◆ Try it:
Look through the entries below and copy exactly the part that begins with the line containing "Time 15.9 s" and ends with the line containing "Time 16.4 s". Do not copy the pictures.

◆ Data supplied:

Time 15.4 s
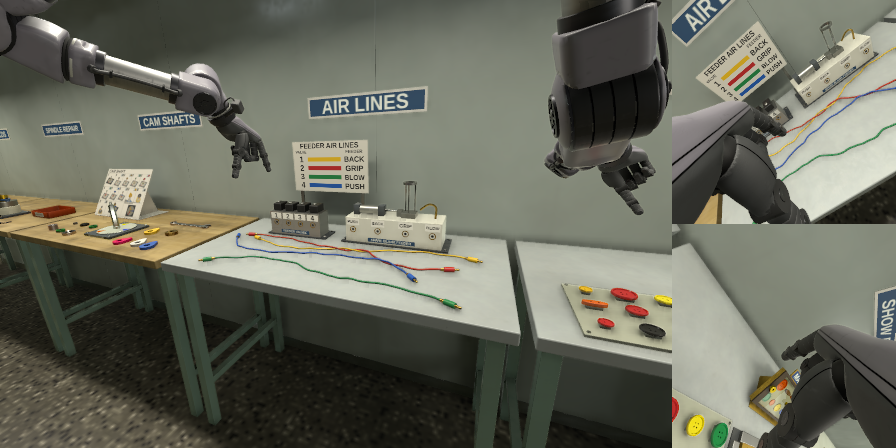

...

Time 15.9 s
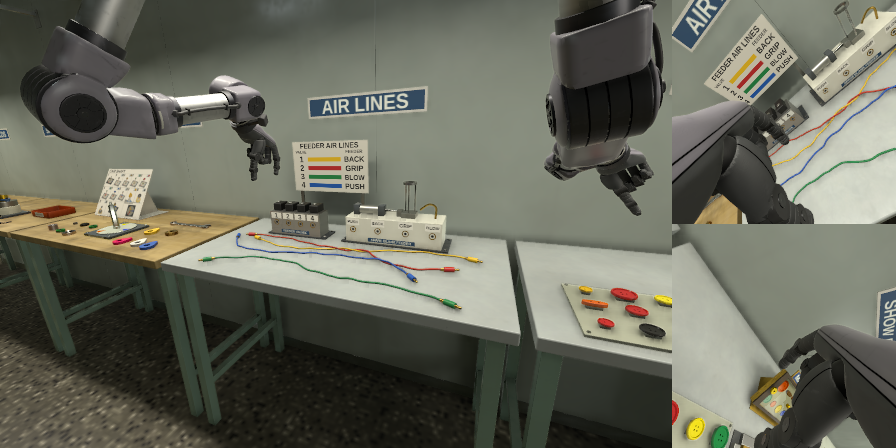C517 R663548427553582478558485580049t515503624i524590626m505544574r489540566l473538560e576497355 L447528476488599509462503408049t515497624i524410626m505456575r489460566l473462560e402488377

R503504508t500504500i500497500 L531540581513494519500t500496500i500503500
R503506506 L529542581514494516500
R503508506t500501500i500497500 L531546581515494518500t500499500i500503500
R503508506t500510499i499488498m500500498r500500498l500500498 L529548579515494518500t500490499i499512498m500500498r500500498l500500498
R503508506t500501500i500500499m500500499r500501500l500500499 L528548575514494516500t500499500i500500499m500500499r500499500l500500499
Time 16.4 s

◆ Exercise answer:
Time 15.9 s
C517 R663548427553582478558485580049t515503624i524590626m505544574r489540566l473538560e576497355 L447528476488599509462503408049t515497624i524410626m505456575r489460566l473462560e402488377

R503504508t500504500i500497500 L531540581513494519500t500496500i500503500
R503506506 L529542581514494516500
R503508506t500501500i500497500 L531546581515494518500t500499500i500503500
R503508506t500510499i499488498m500500498r500500498l500500498 L529548579515494518500t500490499i499512498m500500498r500500498l500500498
R503508506t500501500i500500499m500500499r500501500l500500499 L528548575514494516500t500499500i500500499m500500499r500499500l500500499
Time 16.4 s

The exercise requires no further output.